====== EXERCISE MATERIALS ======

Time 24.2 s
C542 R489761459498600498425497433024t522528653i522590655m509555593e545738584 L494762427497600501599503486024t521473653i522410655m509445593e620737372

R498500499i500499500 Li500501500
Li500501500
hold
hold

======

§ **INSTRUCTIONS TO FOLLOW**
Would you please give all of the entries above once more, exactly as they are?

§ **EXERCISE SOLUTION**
Time 24.2 s
C542 R489761459498600498425497433024t522528653i522590655m509555593e545738584 L494762427497600501599503486024t521473653i522410655m509445593e620737372

R498500499i500499500 Li500501500
Li500501500
hold
hold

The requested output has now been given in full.